Risque d'émergence d'un marché noir, blocage des cartes de paiement et hausse des prix : les autorités et les professionnels tentent de parer aux premiers effets, dans l'économie réelle, des rigoureuses sanctions imposées à la Russie en raison de son invasion de l'Ukraine.
Dans les rues de Moscou, il n'y a pas de signe de panique. Les restaurants sont ouverts et achalandés en ce long week-end de pont jusqu'au 8 mars, journée internationale pour les droits des femmes.
Du côté des professionnels cependant, c'est le début d'un branle-bas de combat pour répondre aux effets des multiples sanctions occidentales, mais aussi des retraits de géants internationaux du marché russe. Dans un pays qui a connu de graves pénuries à la fin de l'URSS, l'hyperinflation et de multiples crises économiques, les denrées alimentaires constituent une préoccupation de premier ordre.

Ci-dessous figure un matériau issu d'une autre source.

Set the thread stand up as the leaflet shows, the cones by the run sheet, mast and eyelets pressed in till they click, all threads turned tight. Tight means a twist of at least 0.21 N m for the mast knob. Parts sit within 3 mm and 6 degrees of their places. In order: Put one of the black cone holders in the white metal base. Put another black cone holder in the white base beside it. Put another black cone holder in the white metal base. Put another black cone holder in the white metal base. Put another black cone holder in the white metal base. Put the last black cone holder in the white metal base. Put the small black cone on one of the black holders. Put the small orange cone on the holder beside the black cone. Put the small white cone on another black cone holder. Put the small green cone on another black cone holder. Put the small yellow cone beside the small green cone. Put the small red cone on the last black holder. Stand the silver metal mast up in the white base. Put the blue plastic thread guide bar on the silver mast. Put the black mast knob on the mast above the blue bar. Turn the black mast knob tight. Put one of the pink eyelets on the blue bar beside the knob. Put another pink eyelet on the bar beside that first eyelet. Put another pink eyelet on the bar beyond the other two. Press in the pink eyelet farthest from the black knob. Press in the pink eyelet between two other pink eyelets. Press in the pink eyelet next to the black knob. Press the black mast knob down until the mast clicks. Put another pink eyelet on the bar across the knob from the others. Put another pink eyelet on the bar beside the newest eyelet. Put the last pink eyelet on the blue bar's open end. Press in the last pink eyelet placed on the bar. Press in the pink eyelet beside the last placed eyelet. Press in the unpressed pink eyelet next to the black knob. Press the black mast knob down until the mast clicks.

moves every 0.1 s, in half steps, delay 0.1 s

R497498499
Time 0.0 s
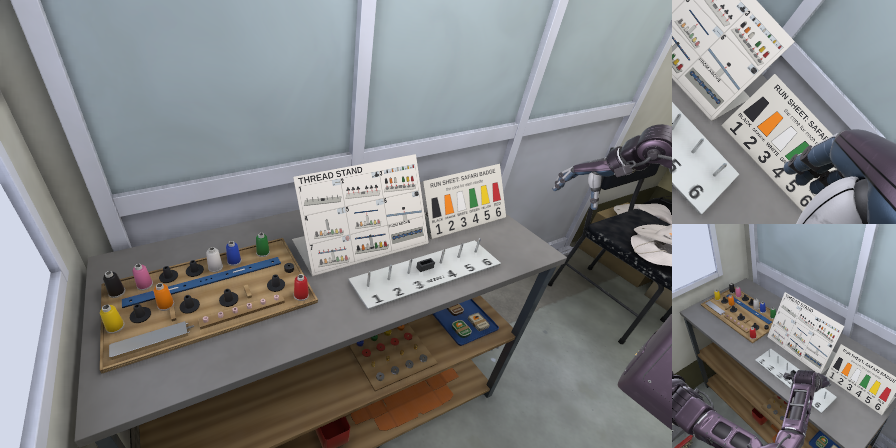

D'ores et déjà, les groupes de la grande distribution ont constaté une hausse des achats de produits de base, selon le ministère du Commerce, qui s'inquiète de l'émergence possible d'un marché noir.
Achats "en masse" et hausse des prix
"Les plus grands réseaux de supermarchés fédéraux et régionaux ont décidé de minimiser le risque d'achat par des 'revendeurs' de produits de base", a indiqué le ministère dans un communiqué publié samedi. "Dans plusieurs régions (...), ces produits ont été achetés d'un coup en masse, jusqu'à plusieurs tonnes, plus qu'il ne le faut pour une utilisation personnelle, et afin de les revendre", a-t-il poursuivi.
Plusieurs chaînes de supermarchés ont en conséquence décidé d'imposer des restrictions sur les quantités vendues à chaque individu.
Pour freiner l'inflation, la Russie peut décider de plafonner les prix d'une vingtaine d'aliments de base : viande, poisson, lait, farine, sucre, huile, céréales, beurre, riz, pain, choux, carottes, oignons et pommes de terre. Jusqu'ici, le gouvernement n'a pas pris de mesures en ce sens.
Selon des professionnels, la hausse des prix est déjà une réalité, même si aucune statistique d'ensemble n'a encore été publiée. Ainsi, dans le journal Kommersant, les responsables de groupes de la restauration ont fait état de hausses des prix considérables parmi leurs fournisseurs, même sur les produits locaux. Une réunion avec la mairie de Moscou est prévue mercredi, selon le site du quotidien russe.
Autre signe des difficultés qui se profilent : la banque centrale russe a ordonné aux banques du pays de ne pas rendre publics leurs bilans financiers à compter du mois de février. Il s'agit de "limiter les risques pour les organisations de crédit du fait des sanctions".
Car toute question sur la solvabilité des banques, qui assurent disposer de toutes les liquidités nécessaires pour satisfaire les besoins de leurs clients, pourrait créer une ruée sur les guichets que les autorités comme les banques ont à cœur d'éviter, d'autant que le rouble s'est effondré face au dollar et à l'euro.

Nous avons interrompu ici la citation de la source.